UCRANIA-EE.UU
Estocolmo. PLC | La negativa del presidente estadounidense, Donald Trump, a entregar nuevos misiles Patriot a Ucrania ha destapado una vulnerabilidad crítica en la defensa aérea del país y ha puesto en evidencia la presión extrema que sufren las cadenas de suministro militares occidentales. Según informó United24 Media, Zelenskyj solicitó personalmente varios cientos de interceptores adicionales durante una reunión en el Despacho Oval el 28 de julio, pero Washington rechazó la petición alegando un agotamiento severo de sus reservas y la necesidad urgente de proteger instalaciones estadounidenses en Oriente Medio en medio del conflicto con Irán.
La decisión llega en un momento especialmente delicado. Desde comienzos de 2026, Ucrania ha recibido aproximadamente un tercio de los misiles antibalísticos que necesita para mantener operativos sus sistemas Patriot y otras defensas aéreas, según datos expuestos por Zelenskyj en una reunión del Consejo de Seguridad Nacional y Defensa en Kyiv. La explicación oficial de los aliados —encabezados por Estados Unidos y varios gobiernos europeos— apunta a la escalada de hostilidades en Oriente Próximo, que ha absorbido una parte sustancial de la munición de precisión disponible.
El impacto de esta escasez quedó brutalmente expuesto el 5 de agosto, cuando Rusia lanzó un ataque masivo contra Kyiv y su región. Las defensas ucranianas no lograron interceptar ninguno de los 28 misiles disparados —24 balísticos y cuatro Zircon u Onyx— además de 115 drones. Diecisiete personas murieron y decenas resultaron heridas. Los Patriot son, hoy por hoy, de las pocas plataformas capaces de detener misiles balísticos de alta velocidad, y su falta deja a las ciudades ucranianas prácticamente indefensas ante una ofensiva rusa cada vez más sofisticada.
La dimensión política del problema no pasa desapercibida en Kyiv. Zelenskyj ha sugerido que la reducción de suministros podría responder no solo a exigencias operativas, sino también a presiones políticas destinadas a condicionar la posición ucraniana en negociaciones futuras.
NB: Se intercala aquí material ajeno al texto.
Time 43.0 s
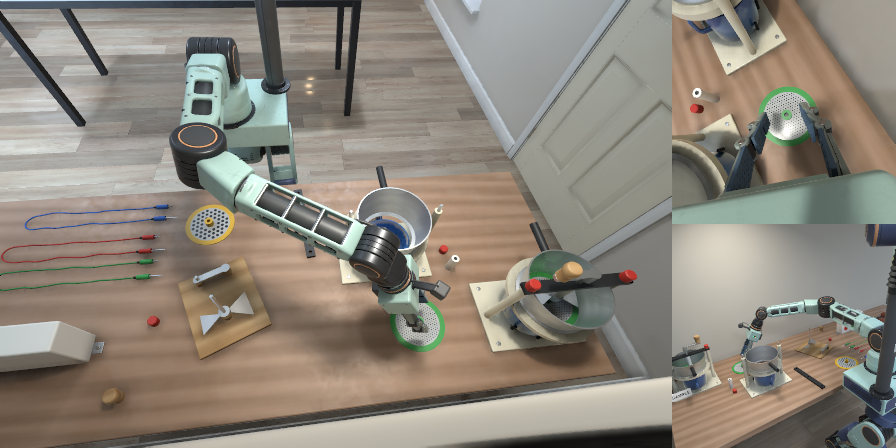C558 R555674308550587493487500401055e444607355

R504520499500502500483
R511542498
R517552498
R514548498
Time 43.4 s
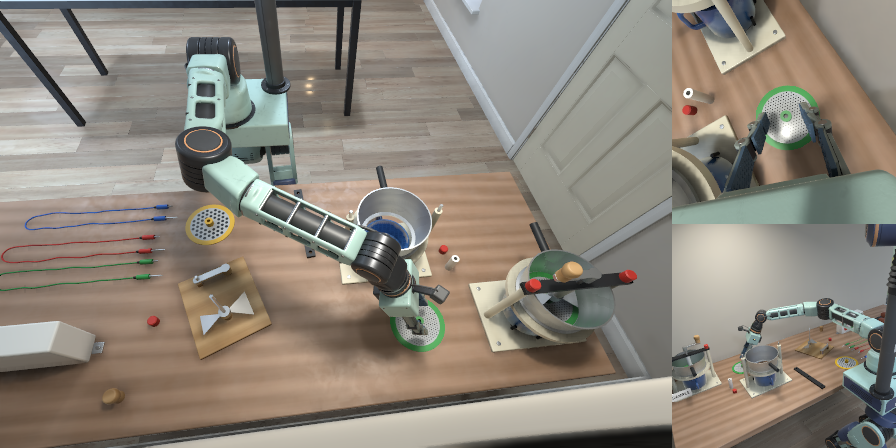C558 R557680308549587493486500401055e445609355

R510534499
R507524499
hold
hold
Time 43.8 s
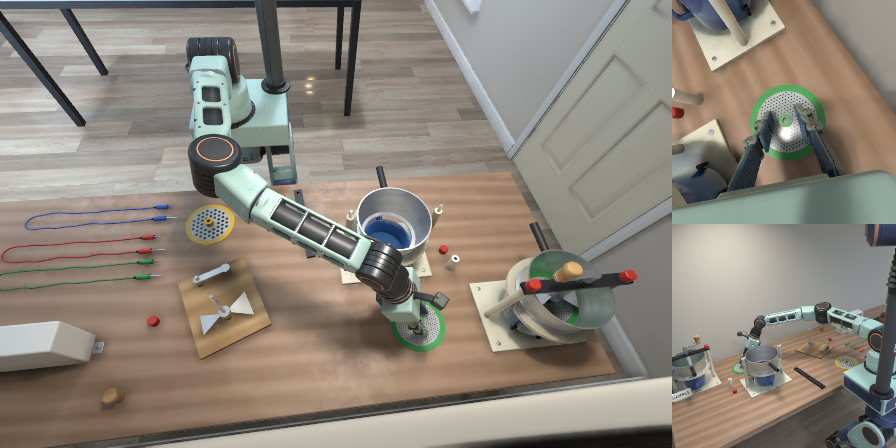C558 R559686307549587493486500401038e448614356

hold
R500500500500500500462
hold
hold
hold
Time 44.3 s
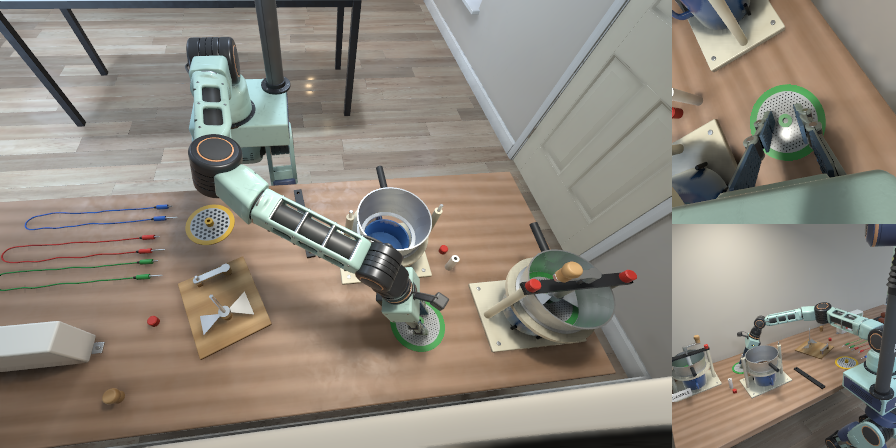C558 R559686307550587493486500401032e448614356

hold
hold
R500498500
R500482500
Aunque el presidente ucraniano subraya que esta interpretación es personal y no confirmada, reconoce que la explicación oficial —Oriente Medio— no basta para entender la magnitud del recorte.
La situación ha obligado a Ucrania a acelerar sus planes para desarrollar una capacidad propia de defensa aérea, una estrategia que incluye reforzar la protección de infraestructura crítica, ampliar refugios y aumentar la producción nacional de interceptores. Paralelamente, Zelenskyj ha instado a los aliados a acelerar las entregas o, en su defecto, imponer sanciones más duras contra la industria rusa de misiles balísticos, que sigue operando con amplios márgenes fuera del régimen sancionador internacional.
La escasez de misiles Patriot no es solo un problema técnico: es un síntoma de una tensión geopolítica mayor. La guerra en Oriente Medio compite directamente con la defensa de Europa del Este por los mismos recursos, y el resultado es una brecha estratégica que Moscú explota con precisión. La vulnerabilidad de Ucrania, expuesta en cada ataque ruso, revela que la arquitectura de seguridad occidental está sometida a un estrés sin precedentes y que las decisiones de Washington tienen efectos inmediatos en el campo de batalla europeo.